Tu il cui volto è diamante e fissa il sole

    mai non fissa la morte,

    fasciata in carne e in ansia

    d’ali è l’anima ossessa

    a paradisi altissimi

    ai tuoi occhi oh radiosa,

 

folle s’inarca a te, Signora, in vertici

   spalancarsi di canto

    icaria a te, precipite

    (piovono piume nomi)

    arcobalena abissi…

    Piume a un mare silenzio.

 

E alisei tu sospiri ai miei orizzonti:

    l’albero d’ossa abbatti

    astioso al vento d’anni,

    ramificata pena,

    il fogliame carnale

    più stormisce autunnale.

 

Come faro gli abissi silenzioso

    consola, ai giorni sola,

     è il tuo sole improvviso

    sorriso che gli urlanti

    al vuoto d’astri cielo

    dolce squarcia marosi,

 

tu polena o Signora a questa nave

    che tra scogliere grave

    s’improra, più i frangenti

    tormentosi martellan

    melodiosi di morte:

    sopra non si ribellano

 

ebbri i sensi d’orrore, esausti sensi

    giù nel gurgite, e gli occhi

    rotolano perlacei,

    da corpi che medusano

    tra ciechi mostri, avidi

    a duomi buii… Sul fango.

 

E da scogli smaniose mani sforzale,

    polipi più al dolore,

    gòrdio nodo di brame,

    i miei polmoni ammaina

    gonfi di solitudine,

    le morgane le sirti

 

misericorde un tuo gesto abolisca,

    piega i miei piedi a te,

    li trascinai ai deserti

    processione di niente,

    labirinto di pece

    tenacemente a niente.

 

(Tace il mare, la furia: appari? Tace

    il diapason dei polsi,

    creduli, melodiosi,

    violenti, più inermi

    che un sognare sull’alba,

    farsi, astri rari, alba…)

 

Signora, sola inaurori i miei ruderi,

    cuore come una torre

    tetragona, crollata…

    Troppo tenne là ai venti,

    troppo, ché la chiamava

    la tua fanciulla.

 

 

 

Da Carmi profani, ed. Erba D’Arno Libri, Fucecchio (Fi) 1993.

(Comprende nove carmi.)

 

 

          PARDES RIMMONIM

 

                        E presto io non sarò più…

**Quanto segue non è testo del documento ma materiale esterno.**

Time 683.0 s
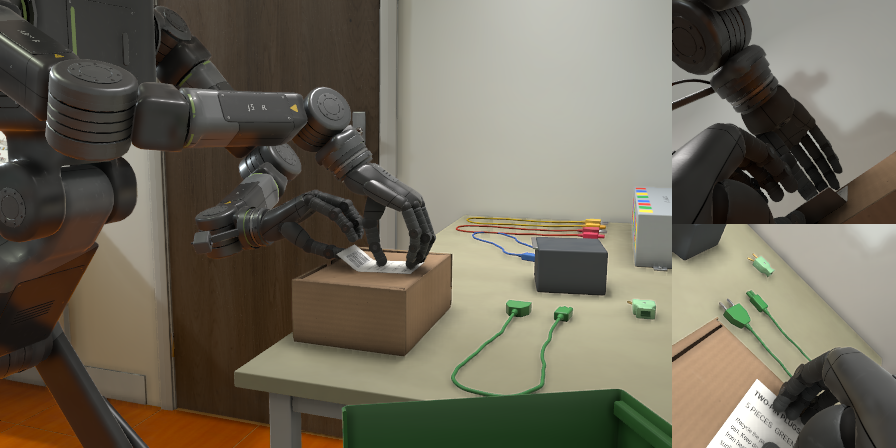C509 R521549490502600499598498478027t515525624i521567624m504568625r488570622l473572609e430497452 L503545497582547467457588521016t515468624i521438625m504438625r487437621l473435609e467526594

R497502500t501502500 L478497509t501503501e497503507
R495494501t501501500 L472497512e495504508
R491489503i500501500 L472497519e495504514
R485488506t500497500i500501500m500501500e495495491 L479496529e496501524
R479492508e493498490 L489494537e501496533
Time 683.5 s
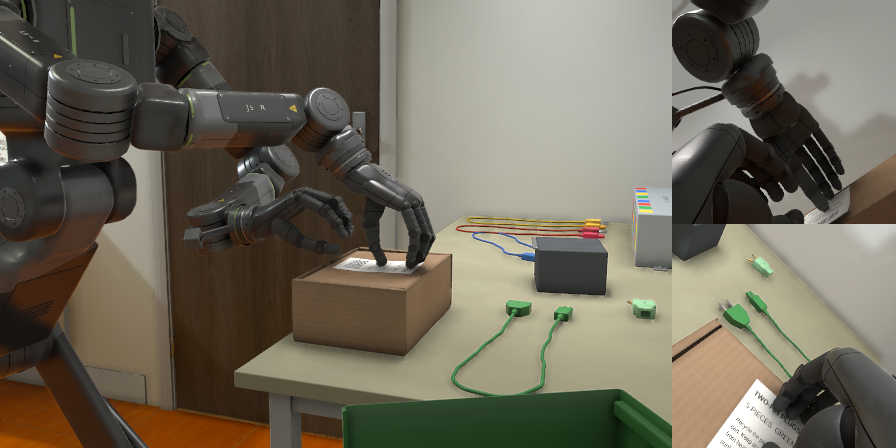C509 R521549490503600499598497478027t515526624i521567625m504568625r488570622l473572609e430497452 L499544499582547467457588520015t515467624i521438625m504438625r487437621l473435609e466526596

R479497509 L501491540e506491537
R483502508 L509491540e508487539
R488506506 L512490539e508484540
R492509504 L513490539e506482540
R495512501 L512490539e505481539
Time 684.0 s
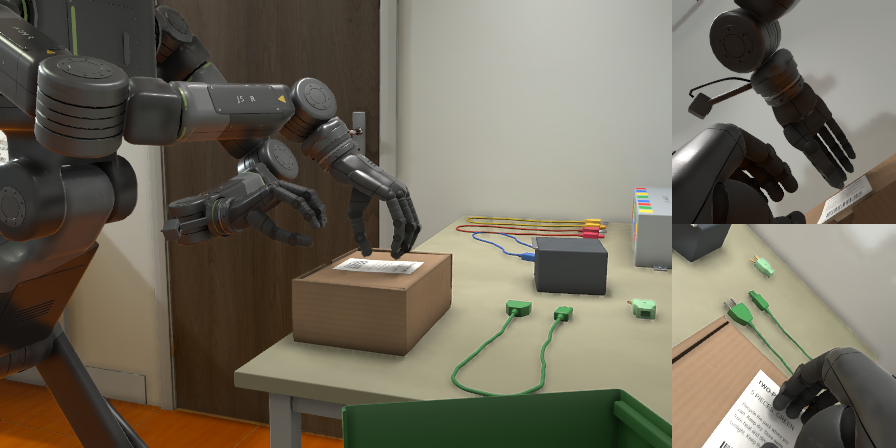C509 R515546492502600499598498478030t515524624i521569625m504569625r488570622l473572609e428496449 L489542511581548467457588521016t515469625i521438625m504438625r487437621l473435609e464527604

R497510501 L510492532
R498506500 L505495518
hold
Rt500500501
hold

                        Oh potessi rivederti

                        per una volta ancora,

                        come ricordo per l’aldilà

                        di questa vita!…

                                         Izumi Shikibu

 

                      Oh cieche ombre, che avesti

                      di lacrimosa luce privilegio!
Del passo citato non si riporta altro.